The benefits aren’t lavish. I calculated the benefit for an person of retirement age who earned the average income for an individual every year since age 18. Monthly benefit? A whopping $1519.00 monthly, which is $18,228 a year. Incidentally, that’s just a little less than the average individual income in 1987.
As for a family of four receiving subsidies at $80,000 a year?
According to the Kaiser Family Foundation, the cost of coverage for a family of four has climbed 131 percent from 1999 to 2010. The average annual premiums for employer-sponsored health insurance in 2010 was $5,049 for single coverage and $13,770 for family coverage.
For a family of four making $80,000/year, that’s over 17% of their yearly income on insurance alone.
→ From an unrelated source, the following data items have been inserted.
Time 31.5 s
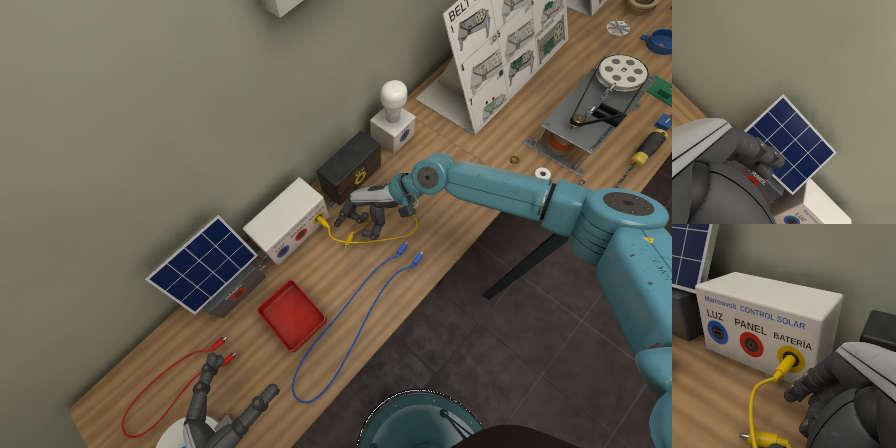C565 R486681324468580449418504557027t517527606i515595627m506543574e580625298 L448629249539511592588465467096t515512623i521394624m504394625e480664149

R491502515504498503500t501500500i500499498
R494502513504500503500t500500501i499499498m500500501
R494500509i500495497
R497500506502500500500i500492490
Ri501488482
Most families are carrying a deductible of $2,000, meaning they have to hit that before receiving full benefits. So we’ll assume that’s their only out-of-pocket health care expense. So yearly expenses are now $15,770 - nearly 20% of their yearly income.
That’s also assuming insurance pays everything. Average out of pocket spending for an individual is now almost $7,000/year. So we’ll assume little Billy broke his leg playing ball, coach freaked out, called an ambulance (was’t pre-approved), and that ambulance took Billy to an out of network provider where the doctor ordered x-rays and set his leg. So now we’ve added that $7,000 for a total of $22,770 - that’s now nearly 29% of their yearly income.
The median family income in the United States is $49,777. Once those health care expenses are lopped off, the $80K family is suddenly down to roughly $56,800, just $7,023 above the median. Keep in mind, the median family and below are dealing with these same numbers.
How about a CEO making the typical pay package ($9 million) for the head of a company in the S&P’s 500? How much of an impact would those health care costs be, just for funsies? $22,770/$9,000,000 = .253% of their yearly income. Sorry, but my pity well is dry.
Oh, and Hatch’s net worth was between $1,656,067 and $4,471,000, according to Hatch’s mandated financial disclosure statements. Whose interests do you think he’s protecting?
In summary, Orrin Hatch can suck it.